Дома мы жили уже безвылазно – кресло не проходило в дверь в коридоре, все будто вздохнули с облегчением, примирившись с новыми обстоятельствами. Мы с соседями когда-то поставили большую металлическую дверь, отгородив себе кусок коридора. И там не проходили колеса. Муж обживался дома – принимал сослуживцев в детской спальне, прямо под пледом с «тачками», потихоньку включался в работу и вел два или три проекта, и все в происходящем его, по-моему, устраивало. К нам домой повалил весь этот беспечно-мечтательный, рекламно-тусовочный люд: реквизиторы, стилисты, художники-декораторы, фотографы, и они, закрывшись в детской комнате с постером «Шрек-2» на двери, о чем-то долго совещались, спорили, периодически взрываясь хохотом, худые девушки с проколотыми бровями, в узких брюках, потертых майках и в вязаных шарфиках, вышмыгивали на кухню за чаем или в уборную, стояли в коридоре, шепчась по своим «айфонам», парни с серьгами в ушах и в камуфляжных брюках отлучались в общий коридор, к лифту, курить. Иногда я присоединялась к ним, и они делились подробностями очередных съемок, а я делала вид, что слушаю.

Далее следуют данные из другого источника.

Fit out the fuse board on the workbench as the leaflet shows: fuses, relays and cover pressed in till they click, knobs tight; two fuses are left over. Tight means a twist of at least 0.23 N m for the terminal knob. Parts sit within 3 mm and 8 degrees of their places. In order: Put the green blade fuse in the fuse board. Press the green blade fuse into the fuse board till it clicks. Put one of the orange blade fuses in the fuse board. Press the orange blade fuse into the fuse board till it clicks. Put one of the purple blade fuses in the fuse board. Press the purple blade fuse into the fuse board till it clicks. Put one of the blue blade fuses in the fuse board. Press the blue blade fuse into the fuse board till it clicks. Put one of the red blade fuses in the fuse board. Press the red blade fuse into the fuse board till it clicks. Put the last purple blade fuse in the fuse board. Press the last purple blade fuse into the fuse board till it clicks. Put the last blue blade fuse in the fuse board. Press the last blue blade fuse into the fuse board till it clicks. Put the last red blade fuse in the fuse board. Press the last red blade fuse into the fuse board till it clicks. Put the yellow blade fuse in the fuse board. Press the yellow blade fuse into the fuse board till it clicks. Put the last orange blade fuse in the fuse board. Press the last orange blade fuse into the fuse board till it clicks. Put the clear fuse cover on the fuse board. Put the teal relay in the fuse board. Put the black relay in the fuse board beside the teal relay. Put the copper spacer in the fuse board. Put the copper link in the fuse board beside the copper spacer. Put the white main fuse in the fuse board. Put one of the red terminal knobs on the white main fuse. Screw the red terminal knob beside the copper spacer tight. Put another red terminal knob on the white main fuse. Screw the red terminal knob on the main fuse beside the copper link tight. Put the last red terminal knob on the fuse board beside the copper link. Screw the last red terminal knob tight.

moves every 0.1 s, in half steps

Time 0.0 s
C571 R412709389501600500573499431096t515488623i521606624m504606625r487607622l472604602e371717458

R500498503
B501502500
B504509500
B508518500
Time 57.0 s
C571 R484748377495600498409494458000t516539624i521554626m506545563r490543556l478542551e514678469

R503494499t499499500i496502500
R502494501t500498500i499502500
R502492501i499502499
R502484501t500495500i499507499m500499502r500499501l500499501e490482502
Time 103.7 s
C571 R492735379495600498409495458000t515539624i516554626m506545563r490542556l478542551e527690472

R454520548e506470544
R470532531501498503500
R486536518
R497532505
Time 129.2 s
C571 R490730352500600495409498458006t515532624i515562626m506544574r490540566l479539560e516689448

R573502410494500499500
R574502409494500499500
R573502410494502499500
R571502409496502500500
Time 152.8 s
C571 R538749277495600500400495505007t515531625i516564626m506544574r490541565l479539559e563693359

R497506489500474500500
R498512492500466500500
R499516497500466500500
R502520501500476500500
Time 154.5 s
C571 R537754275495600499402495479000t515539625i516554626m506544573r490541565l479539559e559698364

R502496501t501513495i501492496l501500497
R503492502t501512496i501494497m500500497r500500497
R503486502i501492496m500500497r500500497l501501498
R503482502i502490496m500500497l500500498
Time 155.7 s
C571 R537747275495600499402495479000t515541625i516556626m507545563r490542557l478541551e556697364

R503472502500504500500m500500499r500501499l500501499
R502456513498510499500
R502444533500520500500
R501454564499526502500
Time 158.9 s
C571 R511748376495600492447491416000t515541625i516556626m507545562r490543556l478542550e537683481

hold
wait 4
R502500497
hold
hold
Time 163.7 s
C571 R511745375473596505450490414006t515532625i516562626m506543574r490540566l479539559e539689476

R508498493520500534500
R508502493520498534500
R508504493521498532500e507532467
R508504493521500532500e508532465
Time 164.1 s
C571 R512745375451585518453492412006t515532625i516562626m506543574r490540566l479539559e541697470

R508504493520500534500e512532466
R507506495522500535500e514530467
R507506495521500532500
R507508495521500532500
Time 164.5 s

Я же продолжала высматривать в вечерней панораме нашего спального массива те старые больничные окна. Мне казалось, что мы сошли с поезда слишком рано, что так нельзя, что где-то что-то потеряли.

Поймала себя на дикой мысли, что вспоминаю свой черный разжаренный август с ностальгией, что тогда, когда все было внезапно ужасно, что когда муж был куда недоступнее для меня, весь в этих трубках, с плеером, – было больше надежды почему-то. То острое, быстро перегорающее состояние возбуждения, как при влюбленности, при любой новой фазе чего-либо давало мне больше сил и возможностей. Коматозное бабье лето было сплошной неопределенностью, окрашенной надеждой. Сейчас это все притупилось, я сжилась с этим, свекровь сжилась и была просто рада – «он же с нами теперь! Все страшное – позади». Я так думаю, ей и не хотелось большего – мальчик родил сына, был женат и продолжал работать, дома, главное, что дома – навсегда с нами теперь.

Я курила и вспоминала не только наши пляжи, обеденные перерывы, пикники на крыше его офисного здания и глинтвейн после работы в пиццерии, а все больше теперь – то лето, когда садилась и говорила с ним, неслышащим и невидящим. Мне казалось, что там, в тех больничных холлах, разделенные статистическими данными наших земных состояний, показателями медицинских приборов, изломом времени (в коме времени вроде как и нет), мы были ближе, чем сейчас. Тогда я могла выдумывать сказки, я перечитывала их, уже для себя, сама себе рассказывала их и смотрела в окно на серый горизонт, перекатывая в руках те два его стеклянных шарика с пузырьками застывшего воздуха внутри, до сих пор, кажется, пахнущие корвалолом.